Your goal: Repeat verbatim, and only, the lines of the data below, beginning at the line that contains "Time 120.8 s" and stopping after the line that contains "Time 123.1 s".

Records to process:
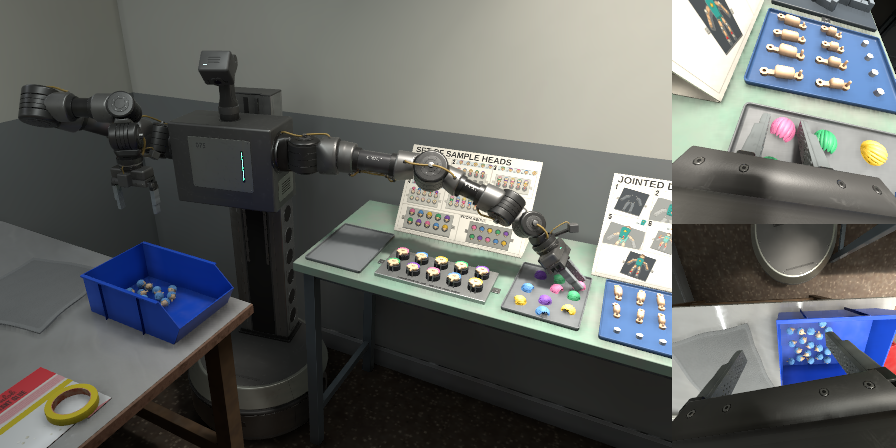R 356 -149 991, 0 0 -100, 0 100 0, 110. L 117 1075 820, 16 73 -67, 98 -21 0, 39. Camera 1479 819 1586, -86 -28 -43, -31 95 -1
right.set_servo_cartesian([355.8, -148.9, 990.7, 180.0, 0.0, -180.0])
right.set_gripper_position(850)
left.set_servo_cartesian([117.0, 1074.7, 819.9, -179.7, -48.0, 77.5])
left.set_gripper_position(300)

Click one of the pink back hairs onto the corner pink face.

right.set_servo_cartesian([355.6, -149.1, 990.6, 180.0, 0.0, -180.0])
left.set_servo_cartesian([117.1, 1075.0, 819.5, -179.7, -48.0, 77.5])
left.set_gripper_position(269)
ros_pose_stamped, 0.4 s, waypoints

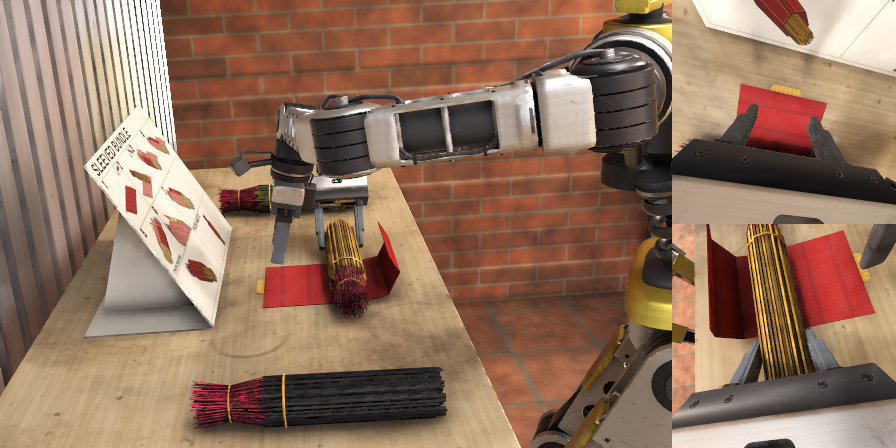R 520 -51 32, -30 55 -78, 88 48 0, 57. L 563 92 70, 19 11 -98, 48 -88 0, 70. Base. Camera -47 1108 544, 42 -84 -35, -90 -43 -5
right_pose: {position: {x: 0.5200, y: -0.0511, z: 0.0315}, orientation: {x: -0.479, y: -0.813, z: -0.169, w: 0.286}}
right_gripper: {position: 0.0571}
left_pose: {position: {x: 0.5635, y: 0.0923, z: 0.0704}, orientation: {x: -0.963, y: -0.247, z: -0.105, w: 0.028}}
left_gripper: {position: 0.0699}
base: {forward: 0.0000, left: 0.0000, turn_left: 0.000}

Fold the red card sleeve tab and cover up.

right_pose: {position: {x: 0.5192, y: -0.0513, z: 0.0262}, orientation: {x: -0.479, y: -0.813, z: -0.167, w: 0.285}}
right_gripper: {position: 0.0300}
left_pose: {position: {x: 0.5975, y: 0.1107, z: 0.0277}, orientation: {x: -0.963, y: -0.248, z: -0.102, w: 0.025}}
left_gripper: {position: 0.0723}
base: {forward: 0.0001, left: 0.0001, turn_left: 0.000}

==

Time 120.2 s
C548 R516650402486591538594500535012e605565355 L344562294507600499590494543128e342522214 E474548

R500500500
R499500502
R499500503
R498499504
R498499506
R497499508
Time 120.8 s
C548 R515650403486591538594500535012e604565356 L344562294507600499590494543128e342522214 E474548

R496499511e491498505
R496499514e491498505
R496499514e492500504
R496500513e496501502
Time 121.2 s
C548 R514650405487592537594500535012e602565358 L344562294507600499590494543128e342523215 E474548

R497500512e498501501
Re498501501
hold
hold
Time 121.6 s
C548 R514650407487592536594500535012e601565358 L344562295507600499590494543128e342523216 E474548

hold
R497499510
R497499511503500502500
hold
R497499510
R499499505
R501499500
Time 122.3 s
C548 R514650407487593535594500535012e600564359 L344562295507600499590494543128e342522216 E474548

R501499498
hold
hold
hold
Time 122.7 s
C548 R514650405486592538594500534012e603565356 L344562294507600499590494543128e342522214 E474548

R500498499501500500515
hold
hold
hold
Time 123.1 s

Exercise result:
Time 120.8 s
C548 R515650403486591538594500535012e604565356 L344562294507600499590494543128e342522214 E474548

R496499511e491498505
R496499514e491498505
R496499514e492500504
R496500513e496501502
Time 121.2 s
C548 R514650405487592537594500535012e602565358 L344562294507600499590494543128e342523215 E474548

R497500512e498501501
Re498501501
hold
hold
Time 121.6 s
C548 R514650407487592536594500535012e601565358 L344562295507600499590494543128e342523216 E474548

hold
R497499510
R497499511503500502500
hold
R497499510
R499499505
R501499500
Time 122.3 s
C548 R514650407487593535594500535012e600564359 L344562295507600499590494543128e342522216 E474548

R501499498
hold
hold
hold
Time 122.7 s
C548 R514650405486592538594500534012e603565356 L344562294507600499590494543128e342522214 E474548

R500498499501500500515
hold
hold
hold
Time 123.1 s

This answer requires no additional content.